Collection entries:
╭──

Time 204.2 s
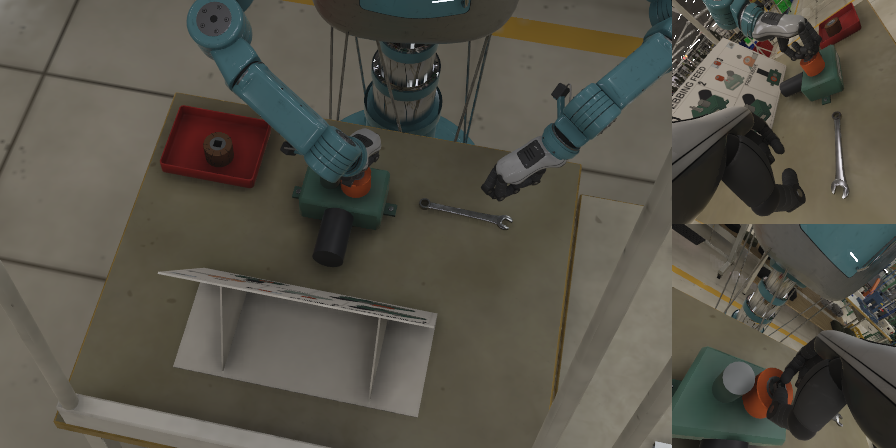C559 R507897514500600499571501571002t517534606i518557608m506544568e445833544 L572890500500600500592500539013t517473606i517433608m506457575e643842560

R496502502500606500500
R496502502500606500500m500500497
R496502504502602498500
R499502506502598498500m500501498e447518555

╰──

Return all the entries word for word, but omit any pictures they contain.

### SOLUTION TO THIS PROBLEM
Time 204.2 s
C559 R507897514500600499571501571002t517534606i518557608m506544568e445833544 L572890500500600500592500539013t517473606i517433608m506457575e643842560

R496502502500606500500
R496502502500606500500m500500497
R496502504502602498500
R499502506502598498500m500501498e447518555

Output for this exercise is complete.